Jack Shang of Citi, which has a “buy” rating on Zijin, called 3Q “a world class lithium brine asset” in a client note.
Zijin shares surged as much as 9.2% in Shanghai on Monday and closed 4.4% higher on Wednesday than last week’s final price. The stock has risen 6.5% this week in Hong Kong where trading was suspended due to a typhoon on Wednesday.
Prices in China for lithium carbonate, the compound used to make lithium-ion batteries, have risen more than 230% this year, hitting an all-time high earlier this month. © Reuters
According to Millennial Lithium’s feasibility study for Pastos Grandes, the project could yield 24,000 tons of battery-grade lithium carbonate annually over 40 years.
The first phase of the Mariana project, meanwhile, would carry an annual production capacity of 20,000 tons of lithium chloride.

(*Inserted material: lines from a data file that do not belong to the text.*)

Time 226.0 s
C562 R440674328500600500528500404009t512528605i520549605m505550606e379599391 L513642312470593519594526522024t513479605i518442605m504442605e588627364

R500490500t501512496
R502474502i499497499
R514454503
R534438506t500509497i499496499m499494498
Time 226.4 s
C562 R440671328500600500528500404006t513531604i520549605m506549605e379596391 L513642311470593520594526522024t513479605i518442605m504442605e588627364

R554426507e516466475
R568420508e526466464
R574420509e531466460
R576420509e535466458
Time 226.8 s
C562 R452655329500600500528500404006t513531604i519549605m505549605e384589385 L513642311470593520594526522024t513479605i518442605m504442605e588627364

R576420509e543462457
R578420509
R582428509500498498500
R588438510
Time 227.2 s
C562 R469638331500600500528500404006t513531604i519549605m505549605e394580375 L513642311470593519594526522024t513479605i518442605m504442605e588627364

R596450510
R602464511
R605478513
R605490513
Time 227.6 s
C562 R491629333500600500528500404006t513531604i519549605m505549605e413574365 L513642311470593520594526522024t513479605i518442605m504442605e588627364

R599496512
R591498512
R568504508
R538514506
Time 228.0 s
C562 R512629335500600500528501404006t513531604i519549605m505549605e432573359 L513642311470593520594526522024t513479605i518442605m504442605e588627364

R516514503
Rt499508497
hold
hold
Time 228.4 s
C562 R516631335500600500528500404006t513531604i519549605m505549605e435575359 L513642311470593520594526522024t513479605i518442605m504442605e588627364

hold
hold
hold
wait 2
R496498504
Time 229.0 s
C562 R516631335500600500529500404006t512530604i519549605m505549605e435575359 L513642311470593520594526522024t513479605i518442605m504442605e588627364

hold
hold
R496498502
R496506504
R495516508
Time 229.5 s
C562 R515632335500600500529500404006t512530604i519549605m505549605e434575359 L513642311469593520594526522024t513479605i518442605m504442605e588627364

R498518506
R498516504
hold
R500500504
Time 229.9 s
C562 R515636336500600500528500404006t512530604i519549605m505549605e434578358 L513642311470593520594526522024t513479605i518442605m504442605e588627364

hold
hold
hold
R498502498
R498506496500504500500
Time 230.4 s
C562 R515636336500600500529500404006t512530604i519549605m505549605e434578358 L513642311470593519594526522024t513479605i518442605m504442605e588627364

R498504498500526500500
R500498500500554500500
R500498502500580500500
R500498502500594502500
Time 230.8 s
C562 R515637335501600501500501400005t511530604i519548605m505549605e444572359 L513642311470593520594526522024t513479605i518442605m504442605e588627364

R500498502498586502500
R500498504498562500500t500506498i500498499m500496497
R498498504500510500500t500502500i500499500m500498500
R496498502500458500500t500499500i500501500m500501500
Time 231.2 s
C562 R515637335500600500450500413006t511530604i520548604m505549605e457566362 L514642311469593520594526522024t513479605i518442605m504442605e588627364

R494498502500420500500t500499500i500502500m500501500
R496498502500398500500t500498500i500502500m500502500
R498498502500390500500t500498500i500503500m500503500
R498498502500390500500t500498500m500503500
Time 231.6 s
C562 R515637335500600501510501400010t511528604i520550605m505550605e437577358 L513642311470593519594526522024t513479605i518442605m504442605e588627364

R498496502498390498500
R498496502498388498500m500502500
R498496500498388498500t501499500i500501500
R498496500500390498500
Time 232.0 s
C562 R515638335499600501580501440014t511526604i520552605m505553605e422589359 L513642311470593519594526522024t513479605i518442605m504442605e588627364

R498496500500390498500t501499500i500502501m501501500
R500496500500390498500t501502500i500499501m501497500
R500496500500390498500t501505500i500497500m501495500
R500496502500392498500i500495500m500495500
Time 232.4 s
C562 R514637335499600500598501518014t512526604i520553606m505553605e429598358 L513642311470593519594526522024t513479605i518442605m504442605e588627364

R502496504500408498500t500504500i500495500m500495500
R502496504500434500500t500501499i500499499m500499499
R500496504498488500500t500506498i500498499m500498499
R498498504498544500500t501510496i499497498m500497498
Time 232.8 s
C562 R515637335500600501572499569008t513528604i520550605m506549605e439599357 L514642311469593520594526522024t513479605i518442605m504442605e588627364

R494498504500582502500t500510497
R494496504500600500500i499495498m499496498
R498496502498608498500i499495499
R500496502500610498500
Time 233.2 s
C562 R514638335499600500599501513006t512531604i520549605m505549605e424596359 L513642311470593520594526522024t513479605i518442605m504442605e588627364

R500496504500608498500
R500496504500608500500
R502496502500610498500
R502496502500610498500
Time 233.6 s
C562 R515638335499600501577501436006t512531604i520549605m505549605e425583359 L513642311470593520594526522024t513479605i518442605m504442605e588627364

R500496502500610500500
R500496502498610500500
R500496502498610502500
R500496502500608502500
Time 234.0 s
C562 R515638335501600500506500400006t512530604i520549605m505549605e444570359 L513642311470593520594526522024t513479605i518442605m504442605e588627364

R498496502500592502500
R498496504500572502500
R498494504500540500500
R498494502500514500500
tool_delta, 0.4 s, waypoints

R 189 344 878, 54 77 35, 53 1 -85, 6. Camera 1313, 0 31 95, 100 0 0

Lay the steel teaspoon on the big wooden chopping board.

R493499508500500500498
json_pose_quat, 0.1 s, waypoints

Unlike CATL and Zijin, Ganfeng already has numerous lithium assets around the world.
In late August, it reached a deal to buy London-listed Bacanora Lithium for 284.8 million pounds ($387 million). Bacanora’s main holding is a Mexican deposit projected to yield 20,000 tons of lithium carbonate a year.
Ganfeng also has mines in China and Australia, as well as the Cauchari-Olaroz lithium project in Jujuy Province, Argentina.
Construction on a first phase there is set to complete next year, setting the stage for extraction of 40,000 tons of lithium carbonate a year, with a second phase, with another 20,000 tons of capacity, set to come on line in 2025.
“Cauchari-Olaroz is on track to become the largest new lithium brine operation in over 20 years,” George Ireland, chairman of Lithium Americas, a minority partner in the project, said earlier this year.
Ganfeng owns 12.6% of the American company and is also a lender to it.
Ganfeng’s biggest domestic rival, Tianqi Lithium, became the second-largest shareholder in SQM, Chile’s largest lithium producer, in a $4.1 billion deal in 2018.
Washington-based researcher Berg believes the U.S. should take note of the Chinese deal-making and the need for help in South American economies destabilized by COVID.
“Not only has China increased its investment in the Lithium Triangle countries, but it has also strengthened its bilateral relationships through its vaccine diplomacy,” he said, warning corporate deals mean China “will likely continue its dominance of the emerging lithium industry.”